Last August, when your PopCulteer and his wife were driving around Pennsylvania looking for toys and chocolate for our anniversary, we were passing the driving time by listening to the porn-nostalgia podcast, The Rialto Report. In particular, we were listening to a two-part podcast about porn-star turned Disco Queen, Andrea True.

This got Mel (Mrs. PopCulteer) talking about her love of Disco music of the late 1970s, and we came up with the idea of doing a Disco Music special for The AIR, with the idea that it might turn into a series if enough people like it.  Life, as it is wont to do, kept getting in the way, and it wasn’t until the Coronavirus shutdown that we had time to pull the trigger on the show.

MIRRORBALL is Mel’s baby. While I hated Disco during its peak, I have come to appreciate the production and the musicianship and actually like the best of it now, but Mel knows this stuff inside and out, so I just follow her lead while producing the program.

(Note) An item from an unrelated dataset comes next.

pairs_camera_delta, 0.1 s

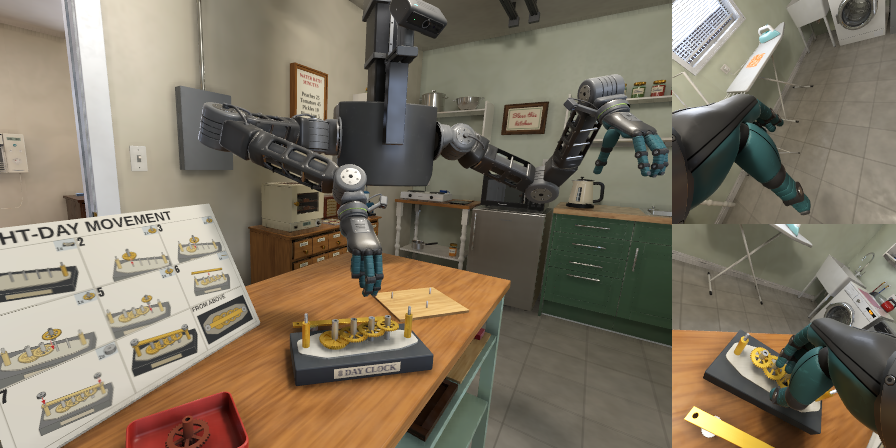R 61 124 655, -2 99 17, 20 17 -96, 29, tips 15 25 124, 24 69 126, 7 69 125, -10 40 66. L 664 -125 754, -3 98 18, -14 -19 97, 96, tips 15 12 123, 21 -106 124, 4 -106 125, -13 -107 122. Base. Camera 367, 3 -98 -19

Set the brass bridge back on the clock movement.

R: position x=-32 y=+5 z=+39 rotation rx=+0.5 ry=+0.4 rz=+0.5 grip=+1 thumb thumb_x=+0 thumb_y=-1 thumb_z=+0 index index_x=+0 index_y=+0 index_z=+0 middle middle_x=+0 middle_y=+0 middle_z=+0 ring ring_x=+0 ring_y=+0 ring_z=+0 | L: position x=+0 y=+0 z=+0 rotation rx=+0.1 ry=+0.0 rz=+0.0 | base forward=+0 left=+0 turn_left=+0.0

You can tune in at 2 PM and hear how it turned out. Later today, it will go up in the Podcast section of The AIR website, so you can listen on demand. Let us know what you think. Mel would love to do more of these, and we plan to bring you more specials that focus on different types of music in the future.

 

Check out the playlist of this mixtape-style show…

MIRRORBALL PILOT

Chic “Le Freak”
Heatwave “Boogie Nights”
LaBelle “Lady Marmalade”
Earth Wind and Fire “Boogie Wonderland”
Andrea True Connection “More, More, More”
The MIracles “Love Machine”
Sister Sledge “We Are Family”
Van McCoy “The Hustle”
The Village People “YMCA”
Thelma Houston “Don’t Leave Me This Way”
K.C. and the Sunshine Band “That’s The Way”
The Trammps “Disco Inferno”
Gloria Gaynor “I Will Survive”
Kool And The Gang “Get Down On It”
The Bee Gees “Night Fever”
Donna Summer “Last Dance”

You can hear MIRRORBALL Friday, May 1, at 2 PM and 10 PM, with replays Saturday at 7 PM and 11 PM, and Sunday at 9 AM and 5 PM.

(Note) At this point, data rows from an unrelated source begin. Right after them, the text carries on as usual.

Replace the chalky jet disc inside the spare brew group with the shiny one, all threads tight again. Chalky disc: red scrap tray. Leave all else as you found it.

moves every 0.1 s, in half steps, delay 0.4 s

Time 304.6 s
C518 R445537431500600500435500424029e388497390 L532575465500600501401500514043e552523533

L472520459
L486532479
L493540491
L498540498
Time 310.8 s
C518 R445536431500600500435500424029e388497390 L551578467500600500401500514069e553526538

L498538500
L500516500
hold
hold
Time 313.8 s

Earlier in the week, when Sydney Fileen got word that her show would be preceded by a Disco special, she decided to delay her originally-planned show and produced a new episode made up entirely of 12″ Dance remixes of New Wave Tunes. You can hear the results at 3 PM Friday on Sydney’s Big Electric Cat.

This is the second time that Sydney has devoted an episode of her show to dance mixes, and as what I suspect is a bit of an in-joke, it’s the second time that she has opened the show with a dance remix of “I Ran” by A Flock of Seagulls. I think she’s just showing off the fact that she has more than one different mix of the tune.

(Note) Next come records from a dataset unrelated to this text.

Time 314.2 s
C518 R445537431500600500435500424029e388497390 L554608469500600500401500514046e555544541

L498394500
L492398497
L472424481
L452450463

Check out the rest of what’s on Sydney’s Big Electric Cat this week…

BEC 057

A Flock of Seagulls “I Ran (So Far Away)”
Depeche Mode “Route 66”
Howard Jones “Like To Get To Know You Well”
Kim Wilde “Kids In America”
Joy Division “Love Will Tear Us Apart”
Kate Bush “The Big Sky”
INXS “Need You Tonight”
New Order “Blue Monday”
Chris Spedding “Pogo Dancing”
Missing Persons “If Only For The Moment”
Climie Fisher “Rise To The Occasion”
808 State “In Yer Face”
The B 52s “Dance This Mess Around”
The Clash “Radio Clash”
The Cure “Hot Hot Hot”
The Thompson Twins “Love On Your Side”
Frankie Goes To Hollywood “Relax”
M “Pop Muzik”
Romeo Void “Never Say Never”

Sydney’s Big Electric Cat is produced at Haversham Recording Institute in London, and can be heard every Friday at 3 PM, with replays Saturday afternoon, Tuesday at 7 AM, Wednesday at 8 PM and Thursday at Noon, exclusively on The AIR. You can also hear select episodes of Sydney’s Big Electric Cat as part of the overnight Haversham Recording Institute marathon that starts every Monday at 11 PM.

And that is it for this week’s PopCulteer. As always, check back for fresh content every day, including all our regular features.